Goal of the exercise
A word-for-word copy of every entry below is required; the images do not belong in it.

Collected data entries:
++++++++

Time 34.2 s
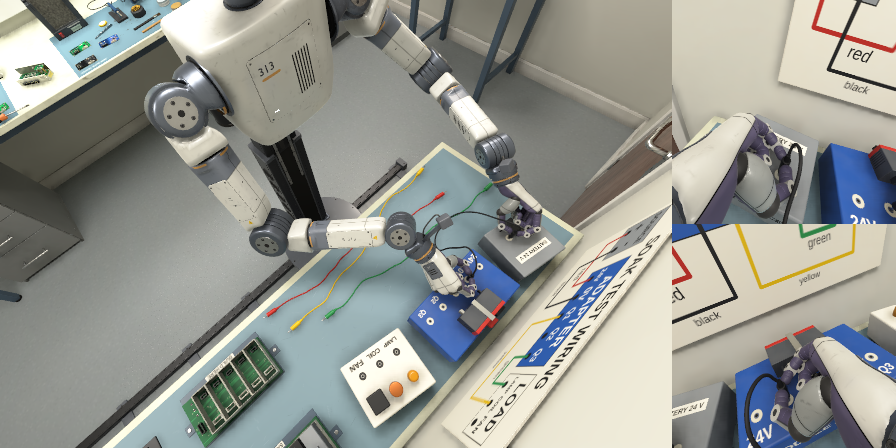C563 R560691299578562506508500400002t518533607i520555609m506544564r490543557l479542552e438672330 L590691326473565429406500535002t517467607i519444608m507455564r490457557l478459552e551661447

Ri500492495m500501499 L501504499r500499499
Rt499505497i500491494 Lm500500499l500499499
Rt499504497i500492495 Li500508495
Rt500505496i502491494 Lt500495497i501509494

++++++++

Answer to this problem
Time 34.2 s
C563 R560691299578562506508500400002t518533607i520555609m506544564r490543557l479542552e438672330 L590691326473565429406500535002t517467607i519444608m507455564r490457557l478459552e551661447

Ri500492495m500501499 L501504499r500499499
Rt499505497i500491494 Lm500500499l500499499
Rt499504497i500492495 Li500508495
Rt500505496i502491494 Lt500495497i501509494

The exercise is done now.